When we drank to the strong and gentle Carolus Magnus Augustus, we both rose, Thiodolf and I, and bowed before the empty chair, as though he sat there in bodily presence. Where is he now, the departed of blessed memory–where is his great kingdom, which only his powerful spirit could hold together? What he united has now been scattered by his successors! You know, after the last treaty at Verdun, the kingdom of Karl the Great has ceased to exist; in its place we now have three–Germany, France, and Italy. Perhaps it must be so, and perhaps a single man cannot rule so great an empire. But it is sad to perceive in history that every great achievement carries within it the seeds of decay, and that the heights are always bordered by deep abysses. Brother Thiodolf brought disquieting news from France. The Saxons, who were finally overthrown with their powerful chief Widukind, have devised a terrible revenge. They have invited Danish and Swedish pirates, called Vikings, into the country. These have sailed up the Rhine, up the Seine as far as Rouen, and up the Loire. These Scandinavians are of German stock, and are therefore of kin to us Franks, but are more nearly related to the Goths, Heruli, Rugieri, and Longobards, of whom the last three are Scandinavian. Odovacer, who overthrew the Western Roman Empire, and deposed the last Emperor Romulus Augustulus, was a Rugier from the Danish island Rugen. These men from the North seem to be now about to step on the stage. Possibly they are the Gog and Magog concerning whom the Old Testament prophesied that they should come from the North. We did not end our conversation till midnight, Thiodolf and I; then we walked up and down in the garden till early mass, for we could not sleep.

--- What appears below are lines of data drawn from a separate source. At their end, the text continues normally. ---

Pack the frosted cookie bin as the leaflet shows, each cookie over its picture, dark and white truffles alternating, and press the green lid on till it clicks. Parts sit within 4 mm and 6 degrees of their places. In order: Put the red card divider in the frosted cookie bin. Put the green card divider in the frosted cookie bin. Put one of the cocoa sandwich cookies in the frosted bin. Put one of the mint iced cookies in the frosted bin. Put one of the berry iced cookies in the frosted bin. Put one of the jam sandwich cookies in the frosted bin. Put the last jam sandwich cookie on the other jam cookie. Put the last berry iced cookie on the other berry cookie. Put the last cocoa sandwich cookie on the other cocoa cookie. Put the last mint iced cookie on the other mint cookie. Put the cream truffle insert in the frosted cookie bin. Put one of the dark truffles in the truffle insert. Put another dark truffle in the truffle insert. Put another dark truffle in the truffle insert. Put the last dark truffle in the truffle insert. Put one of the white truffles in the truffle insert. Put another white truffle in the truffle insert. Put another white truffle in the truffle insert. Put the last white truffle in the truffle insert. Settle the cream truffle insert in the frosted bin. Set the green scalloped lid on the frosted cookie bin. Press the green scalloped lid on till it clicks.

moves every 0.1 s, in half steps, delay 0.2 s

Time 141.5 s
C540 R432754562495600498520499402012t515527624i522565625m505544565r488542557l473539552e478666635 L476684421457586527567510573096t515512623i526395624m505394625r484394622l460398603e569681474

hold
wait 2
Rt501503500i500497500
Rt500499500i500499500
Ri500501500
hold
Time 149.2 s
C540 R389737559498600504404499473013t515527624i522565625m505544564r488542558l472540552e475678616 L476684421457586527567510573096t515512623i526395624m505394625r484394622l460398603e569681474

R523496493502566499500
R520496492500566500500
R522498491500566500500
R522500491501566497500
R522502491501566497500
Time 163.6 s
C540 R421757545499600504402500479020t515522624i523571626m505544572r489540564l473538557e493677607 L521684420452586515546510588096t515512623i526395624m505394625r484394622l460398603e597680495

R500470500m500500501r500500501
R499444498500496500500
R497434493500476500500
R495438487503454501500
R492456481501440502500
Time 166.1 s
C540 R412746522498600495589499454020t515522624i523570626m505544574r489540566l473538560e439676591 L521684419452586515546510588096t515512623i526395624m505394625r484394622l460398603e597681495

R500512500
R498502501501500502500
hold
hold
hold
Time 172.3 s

Now I close this letter, dear wife, by wishing you happy days far from all the tumult of the world. I only wait for my departure, for life has lost its relish for me, since my lord and Emperor has passed into the great silence. Greet the brethren and the few who still survive from the time of the Great Emperor, and accept, dear Emma, the greeting of your dead husband, whom you will not see before the Day of Resurrection, the great Easter, when we shall all meet again. Till then, “Be of one mind, live in peace, and the God of Jove and of peace shall be with you.”